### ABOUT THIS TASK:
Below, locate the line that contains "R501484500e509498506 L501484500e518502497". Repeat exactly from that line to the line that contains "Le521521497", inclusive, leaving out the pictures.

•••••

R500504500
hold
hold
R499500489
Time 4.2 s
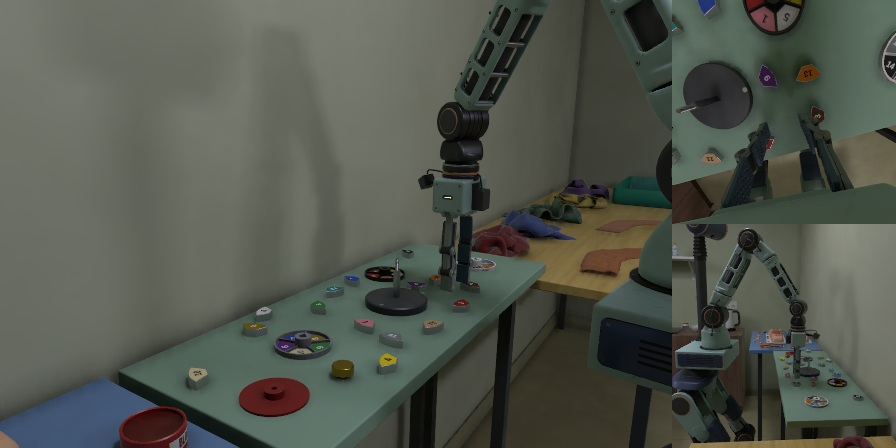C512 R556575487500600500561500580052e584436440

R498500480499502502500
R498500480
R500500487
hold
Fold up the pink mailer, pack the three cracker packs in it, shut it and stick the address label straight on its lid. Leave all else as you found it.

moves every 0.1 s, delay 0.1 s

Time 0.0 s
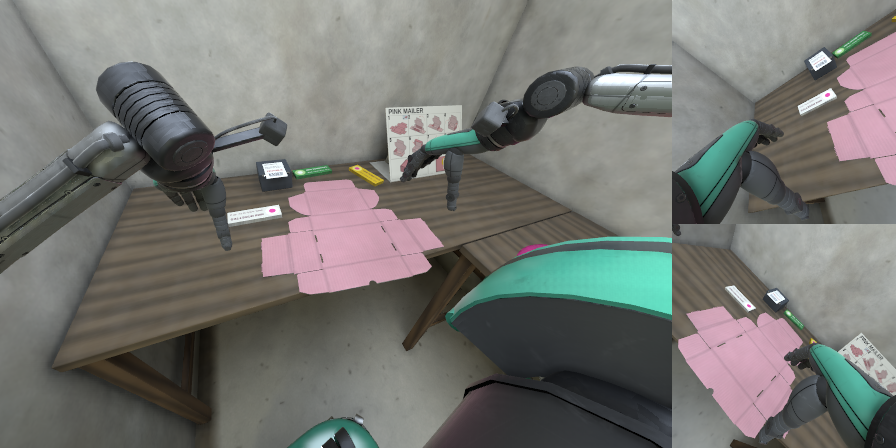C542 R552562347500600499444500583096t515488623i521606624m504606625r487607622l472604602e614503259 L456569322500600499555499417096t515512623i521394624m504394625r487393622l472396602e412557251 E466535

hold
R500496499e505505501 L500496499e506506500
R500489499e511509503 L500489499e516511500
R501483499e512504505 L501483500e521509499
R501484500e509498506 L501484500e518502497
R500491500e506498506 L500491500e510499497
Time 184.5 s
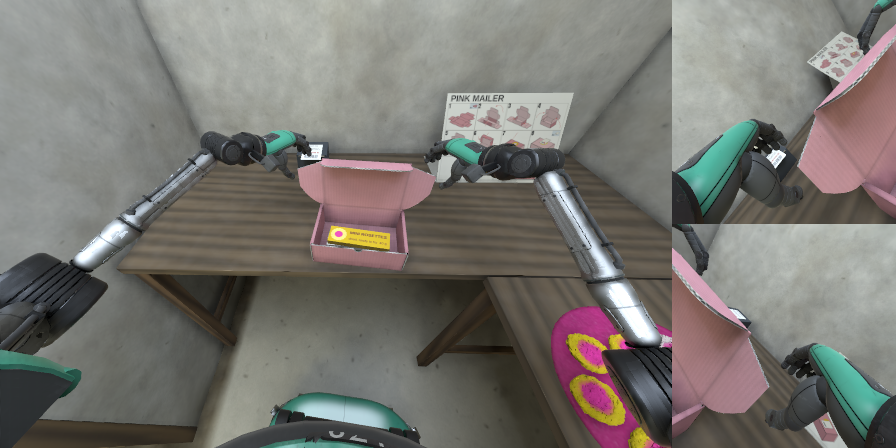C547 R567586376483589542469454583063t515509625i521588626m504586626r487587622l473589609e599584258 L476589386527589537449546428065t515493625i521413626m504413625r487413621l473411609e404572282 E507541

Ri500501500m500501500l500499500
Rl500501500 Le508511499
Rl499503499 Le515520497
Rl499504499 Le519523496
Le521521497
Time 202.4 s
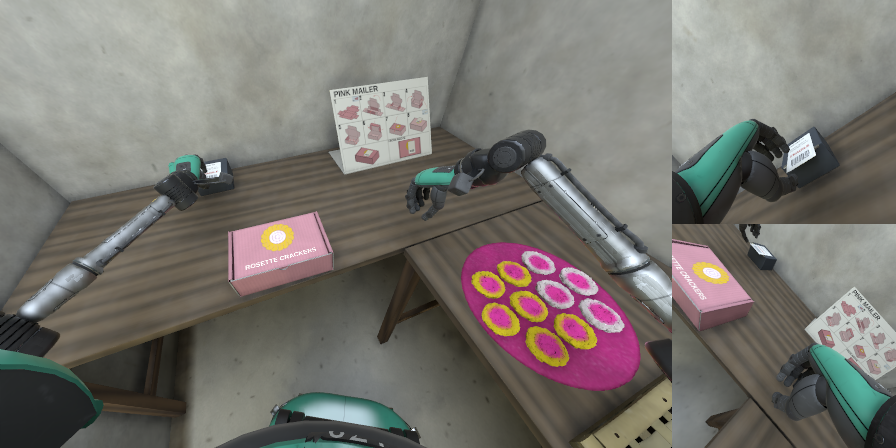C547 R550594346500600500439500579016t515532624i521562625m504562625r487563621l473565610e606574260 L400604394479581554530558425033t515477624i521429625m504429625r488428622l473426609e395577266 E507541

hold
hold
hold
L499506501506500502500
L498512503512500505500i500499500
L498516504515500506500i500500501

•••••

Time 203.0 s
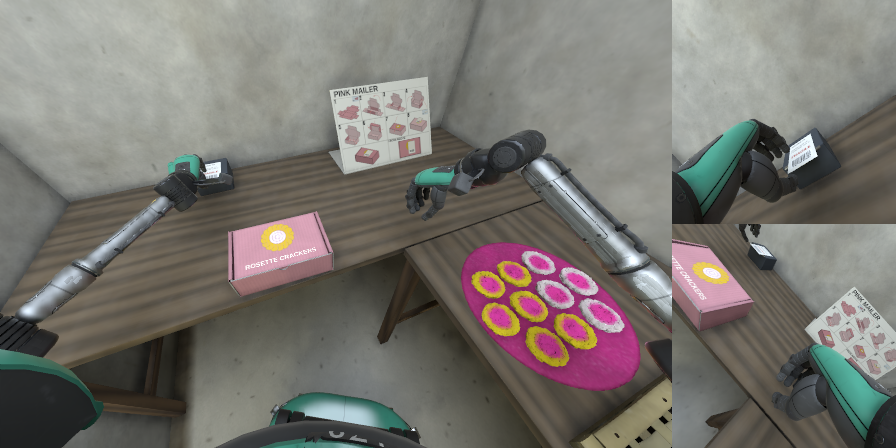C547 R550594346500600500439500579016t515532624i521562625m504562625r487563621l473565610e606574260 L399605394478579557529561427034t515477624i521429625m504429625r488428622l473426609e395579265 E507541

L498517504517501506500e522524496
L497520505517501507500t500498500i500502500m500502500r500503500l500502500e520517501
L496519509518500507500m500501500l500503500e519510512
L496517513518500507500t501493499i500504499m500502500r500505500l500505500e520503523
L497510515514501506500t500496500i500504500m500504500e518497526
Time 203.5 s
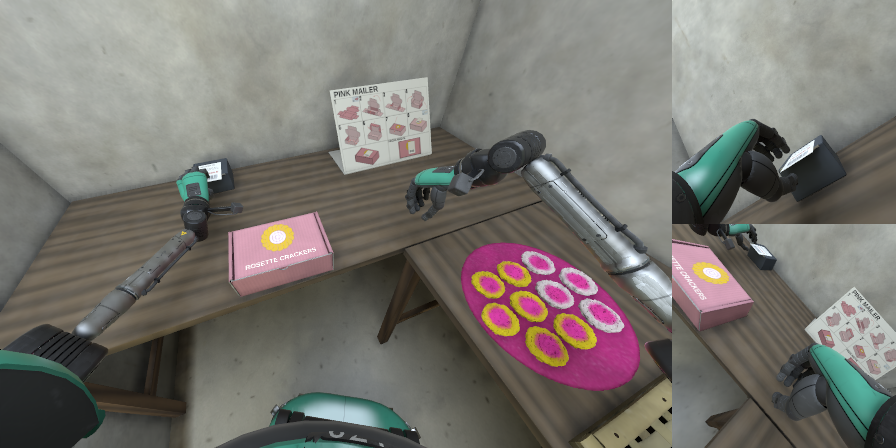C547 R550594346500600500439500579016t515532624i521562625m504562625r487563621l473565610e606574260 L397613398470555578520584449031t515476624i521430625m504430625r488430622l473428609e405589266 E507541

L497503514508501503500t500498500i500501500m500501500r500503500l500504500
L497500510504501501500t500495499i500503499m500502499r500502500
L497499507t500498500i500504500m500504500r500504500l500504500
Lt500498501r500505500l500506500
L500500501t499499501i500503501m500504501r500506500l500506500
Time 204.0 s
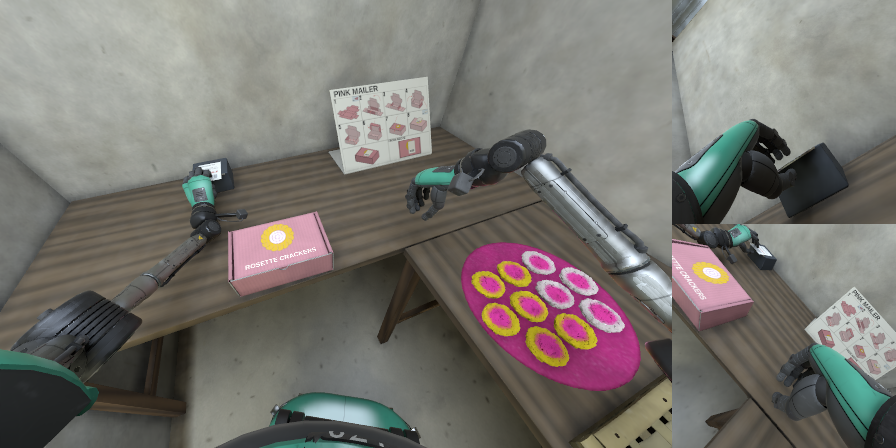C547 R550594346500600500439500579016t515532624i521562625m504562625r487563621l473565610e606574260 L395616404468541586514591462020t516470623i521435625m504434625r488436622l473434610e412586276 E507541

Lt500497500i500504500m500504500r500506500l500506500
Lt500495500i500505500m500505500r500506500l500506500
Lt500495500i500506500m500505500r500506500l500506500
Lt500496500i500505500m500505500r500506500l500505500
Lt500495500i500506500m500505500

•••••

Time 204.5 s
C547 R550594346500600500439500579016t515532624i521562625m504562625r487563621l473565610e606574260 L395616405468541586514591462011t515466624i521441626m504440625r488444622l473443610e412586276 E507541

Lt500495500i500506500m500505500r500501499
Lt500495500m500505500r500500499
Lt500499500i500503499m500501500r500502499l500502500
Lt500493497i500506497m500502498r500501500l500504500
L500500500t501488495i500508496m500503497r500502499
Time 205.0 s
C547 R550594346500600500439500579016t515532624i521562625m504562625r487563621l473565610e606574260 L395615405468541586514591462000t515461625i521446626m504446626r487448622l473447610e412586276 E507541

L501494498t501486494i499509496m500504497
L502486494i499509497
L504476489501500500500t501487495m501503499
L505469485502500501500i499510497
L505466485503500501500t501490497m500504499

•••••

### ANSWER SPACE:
R501484500e509498506 L501484500e518502497
R500491500e506498506 L500491500e510499497
Time 184.5 s
C547 R567586376483589542469454583063t515509625i521588626m504586626r487587622l473589609e599584258 L476589386527589537449546428065t515493625i521413626m504413625r487413621l473411609e404572282 E507541

Ri500501500m500501500l500499500
Rl500501500 Le508511499
Rl499503499 Le515520497
Rl499504499 Le519523496
Le521521497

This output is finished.